PROUDLY SPONSORED BY BEACON PURCHASING
Purchasing and procurement have become increasingly important to the hospitality sector in recent years, with operators and suppliers working together to find new solutions. One of these solutions may be in the very way business transactions take place. Enter: e-procurement systems.
At the Purchasing Forum yesterday, the conversation took the form of a case study of a company which has made the transition to e-procurement. The case study was presented in three parts by:
- The Client: Roy Bing, Magdalen College, Oxford
- The Systems Provider: Andy Badger, EPSYS Ltd
- The Supplier: Colin Harris, Fresh Direct
By the end of the event there was no one in the room who didn’t agree with the sentiment that e-procurement was an inevitability. Given changes in consumer purchasing behaviour, there is ample evidence to support this argument, along with the availability and capacity of technology (including mobile technology). Whilst there has been slower take up amongst smaller and independent operators, the transition could ended up being within a very short window, especially given the efficiency benefits. But are operators prepared for such a fundamental shift in their way of doing business? And even if they are, how can they choose the right system for their business out of the myriad of options available?
“E-procurement is many things to many people, but in essence it is a means by which companies can exchange data and do business online”
The emotional purchase
Comparatively speaking, the retail industry has adapted to online procurement significantly faster than hospitality. This is true both in the commercial sense and business-to-business.

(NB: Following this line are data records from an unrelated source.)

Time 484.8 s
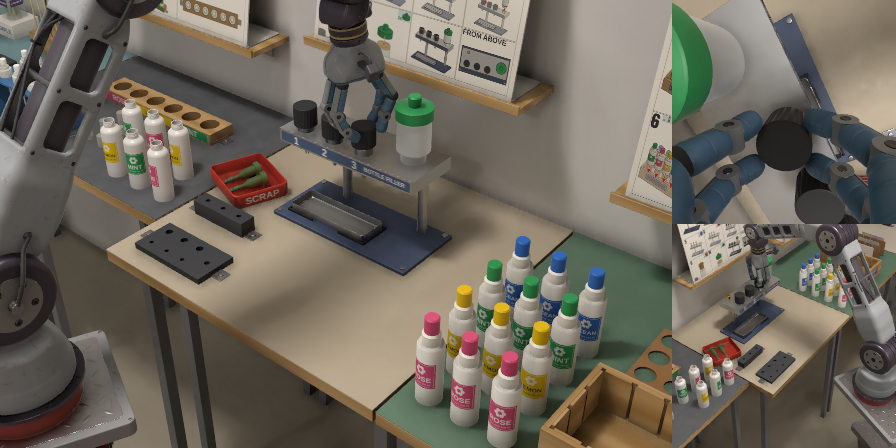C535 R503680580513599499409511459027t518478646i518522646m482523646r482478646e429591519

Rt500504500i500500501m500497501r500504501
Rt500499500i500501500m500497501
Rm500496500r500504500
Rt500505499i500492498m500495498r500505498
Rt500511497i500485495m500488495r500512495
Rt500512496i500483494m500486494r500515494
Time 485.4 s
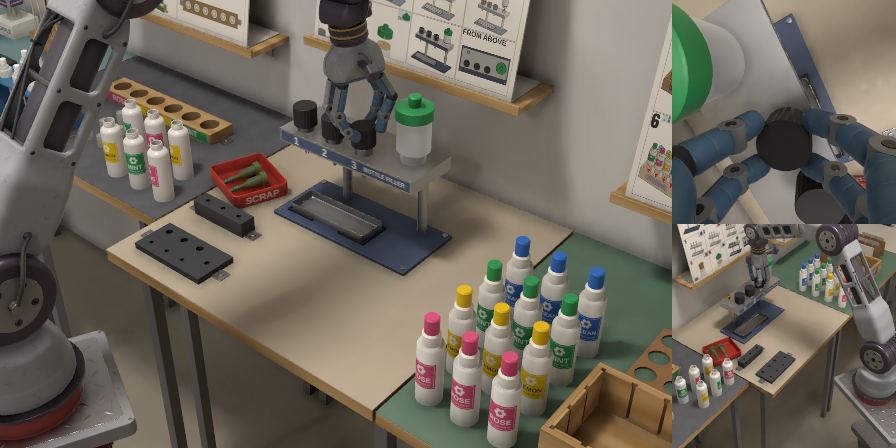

Historically there has always been a feeling in the hospitality industry that we’re different somehow. The rules that apply to other industries can’t be levied against hotels or restaurants or contract caterers because they’re just so the requirements are more complex. But how true is that sentiment, really?
There is no denying that a natural link exists between a chef’s creative exploits and what the supplier has available on any given day or week. Many chefs will create menus based on a special offer, or what the supplier has fresh, available in abundance or locally sourced. In addition, suppliers range in size from ‘one-man-bands’ to specialist operators, with many relationships being built up over years. There is a fear in the industry that this emotional element to the purchasing process may be lost through the use of e-systems. This is not true according to all three of the speakers.
“The purpose of these systems is to reduce cost and to “free up” staff to spend more of their time completing their daily tasks rather than the cumbersome job of manually placing orders with a myriad of suppliers … Used correctly e-procurement can actually reduce time spent on purchasing decisions, whilst saving money for the business”
The number of e-procurement systems available specifically for the hospitality industry are increasing with some clear benefits to business for those making the change to on-line systems.
E-Procurement and relationship building
It’s a truth universally recognised that anything “new” will always raise some element of aversion before being accepted. And that’s the same for e-procurement systems.
“The head chef was the loudest and most prolific opponent to the use of e-procurement systems – now, he’s its biggest advocate and wouldn’t be without it”
E-procurement systems don’t remove the relationships between supplier and customer – used correctly they can in fact enhance them. The capability of the systems to store information about delivery times; frequency of products being out of stock, special offers, damaged goods etc means the client can accurately track a supplier’s history. According to Andy Badger of Epsys Systems, this means that rather than using a “one off” example of poor service, the client can give exact examples of the suppliers history – a very useful tool in times of negotiation and price agreements!
Another very valid point made in the course of the session related to the potential for e-procurement to deliver better efficiency and cost savings in the business. This particularly relates to stock control, labour costs and to reduce the implications of purchasing fraud.
“E-procurement systems significantly reduce the occurrence of employee theft or kick-backs from suppliers”
Using e-procurement systems enable a business to accurately track its stock levels in real time. Rather than manually checking and re-checking the amount of flour in the stores and fillet steak in the fridge a chef or stores manager need only look at the system online to pinpoint the levels on site. This means that those items used most frequently can be traced and re-ordered as and when required, rather than in bulk and then stored, thus freeing up more space in the building. In fact, one delegate pointed at the use of tablet hardware by staff in their stock room, meant that information was updated readily and accurately by the team, which made a significant difference to ordering patterns.
Employee time and energy is also better spent as chefs can be freed up to do what they do best – creating menus and designing recipes. Rather than haggling on the phone with a supplier a chef can simply access the system as and when required, in full confidence that the orders placed today will be delivered at the time and date required.
The fringe benefits
A company’s Corporate Social Responsibility Policy can be enhanced by the use of e-procurement systems. Besides the obvious reduction in the amount of paper generated, the capacity to store information on the system can also be useful to the business’s CSR planning.
Information pertaining to sourcing of goods; awarding of kite marks such as Red Tractor or Fair Trade accreditation; nutritional information; calorie counting for new recipes; allergen knowledge; fat content etc can all be stored on the systems – creating more confidence in the products being offered to clients.
In the end, the future of e-procurement systems seems to be that they will become a fundamental part of hospitality business. There are choices available for the industry, the question is understanding which one is best for a business. The answer to that is, every one is different – it’s up to each company to source the right system for their business. Yet, the time to act is now.